In other words, in the Atlantic v. Howell brief, the RIAA is objecting to the user converting the music to MP3 and putting it in a shared folder that they knew would distribute it via the Kazaa file-sharing service -- precisely what they've been objecting to for nearly a decade.
But rather than address the actual argument the RIAA is making, it's quite convenient to pull a single sentence out of a 20-page brief and use it out of context to serve your own agenda isn't it?
I don't know if this is intentional and deceptive on your part. I doubt it. More likely you're just blindly parroting back someone else's deception because it conveniently falls in line with your own pre-determined opinions about the RIAA. But if you want Read/Write Web to be taken seriously, you need to show more integrity in your writing, instead of just parroting back what you read elsewhere because it *appears* to confirm what you want to believe.
For the record, I'm not an RIAA apologist. I despise them and their tactics as much as the next person. But what I despise even more are anti-RIAA zealots who use the same tactics of deception, misinformation, twisting of words and concepts. Adopting the same unethical strategies as the RIAA to smear those opponents just damages your credibility (especially when there are solid, valid arguments to be made in favor of file-sharing).
And almost as bad are the mindless lackeys that line up behind these unethical anti-RIAA propagandists and perpetuate the misinformation. Yes, I'm looking at you, Kirkpatrick.
Posted by: Greg | December 12, 2007 5:52 AM
Greg, that was a very thorough explanation of a perspective that many people have and sounds solid to me. You should take them smarts you got and start yourself a news blog - sounds like you'd do a good job of it.

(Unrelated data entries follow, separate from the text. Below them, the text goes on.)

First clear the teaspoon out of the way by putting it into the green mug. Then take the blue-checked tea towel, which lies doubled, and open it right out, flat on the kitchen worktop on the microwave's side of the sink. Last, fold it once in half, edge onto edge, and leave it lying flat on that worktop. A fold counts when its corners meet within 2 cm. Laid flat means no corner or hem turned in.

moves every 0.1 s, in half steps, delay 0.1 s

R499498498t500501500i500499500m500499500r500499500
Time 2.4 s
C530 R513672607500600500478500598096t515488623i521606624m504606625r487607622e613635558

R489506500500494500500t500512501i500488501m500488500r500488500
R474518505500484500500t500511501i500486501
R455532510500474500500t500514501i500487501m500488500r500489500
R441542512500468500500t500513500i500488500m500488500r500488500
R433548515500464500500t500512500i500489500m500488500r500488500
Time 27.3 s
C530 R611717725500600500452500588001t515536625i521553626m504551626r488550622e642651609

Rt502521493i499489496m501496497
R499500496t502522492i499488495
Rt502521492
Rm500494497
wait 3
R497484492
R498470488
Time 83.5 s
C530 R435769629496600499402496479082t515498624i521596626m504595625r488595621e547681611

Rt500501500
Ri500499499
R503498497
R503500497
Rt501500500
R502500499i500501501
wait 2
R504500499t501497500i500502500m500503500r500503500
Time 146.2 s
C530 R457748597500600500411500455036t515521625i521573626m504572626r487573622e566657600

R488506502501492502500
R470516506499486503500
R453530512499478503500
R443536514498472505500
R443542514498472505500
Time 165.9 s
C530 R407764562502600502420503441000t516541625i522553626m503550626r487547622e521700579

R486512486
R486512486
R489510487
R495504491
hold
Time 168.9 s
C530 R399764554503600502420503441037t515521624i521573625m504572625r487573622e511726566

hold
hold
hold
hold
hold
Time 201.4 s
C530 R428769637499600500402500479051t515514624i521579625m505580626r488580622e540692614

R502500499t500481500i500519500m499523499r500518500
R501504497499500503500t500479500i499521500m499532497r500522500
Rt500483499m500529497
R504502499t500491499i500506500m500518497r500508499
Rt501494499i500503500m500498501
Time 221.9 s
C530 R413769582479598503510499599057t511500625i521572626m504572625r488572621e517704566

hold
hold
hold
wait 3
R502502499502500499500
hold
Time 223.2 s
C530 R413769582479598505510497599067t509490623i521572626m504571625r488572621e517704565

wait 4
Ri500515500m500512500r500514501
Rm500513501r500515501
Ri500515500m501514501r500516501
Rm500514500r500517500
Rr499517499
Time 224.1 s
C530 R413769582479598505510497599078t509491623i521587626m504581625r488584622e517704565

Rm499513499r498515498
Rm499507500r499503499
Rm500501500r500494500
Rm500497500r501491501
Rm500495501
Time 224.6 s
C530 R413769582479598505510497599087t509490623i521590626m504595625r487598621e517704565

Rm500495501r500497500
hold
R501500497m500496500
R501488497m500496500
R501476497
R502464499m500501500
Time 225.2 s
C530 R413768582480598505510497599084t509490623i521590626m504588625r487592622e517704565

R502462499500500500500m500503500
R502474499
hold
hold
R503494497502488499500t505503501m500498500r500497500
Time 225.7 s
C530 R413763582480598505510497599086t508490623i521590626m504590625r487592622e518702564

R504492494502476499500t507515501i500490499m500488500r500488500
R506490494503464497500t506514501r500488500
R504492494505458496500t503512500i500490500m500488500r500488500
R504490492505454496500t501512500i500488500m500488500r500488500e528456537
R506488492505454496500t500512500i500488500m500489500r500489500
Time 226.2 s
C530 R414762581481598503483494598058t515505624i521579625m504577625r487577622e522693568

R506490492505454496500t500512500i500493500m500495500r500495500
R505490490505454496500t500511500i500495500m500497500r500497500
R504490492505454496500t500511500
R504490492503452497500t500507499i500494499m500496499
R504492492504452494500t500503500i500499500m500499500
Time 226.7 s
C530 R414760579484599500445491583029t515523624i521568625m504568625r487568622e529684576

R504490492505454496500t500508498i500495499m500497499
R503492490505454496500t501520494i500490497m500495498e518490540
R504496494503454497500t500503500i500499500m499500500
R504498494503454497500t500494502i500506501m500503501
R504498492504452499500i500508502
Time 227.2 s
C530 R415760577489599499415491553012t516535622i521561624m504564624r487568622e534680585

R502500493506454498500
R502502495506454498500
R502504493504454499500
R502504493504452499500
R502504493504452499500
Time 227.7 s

Posted by: Marshall Kirkpatrick | December 12, 2007 7:44 AM
Marshall
TechDirt already pimps this taco quite nicely.
Posted by: James Lewin | December 12, 2007 12:57 PM
This story is getting beaten to death by so many blogs right now. Look, we all know headlines like this get site traffic, but it kills the respect.
No one likes the RIAA, but this whole thing is taken out of context. The banana sandwich line is true. Once you rip music and SHARE it, yeah... that's not legal. I wish it was, but I would probably lose that argument in court.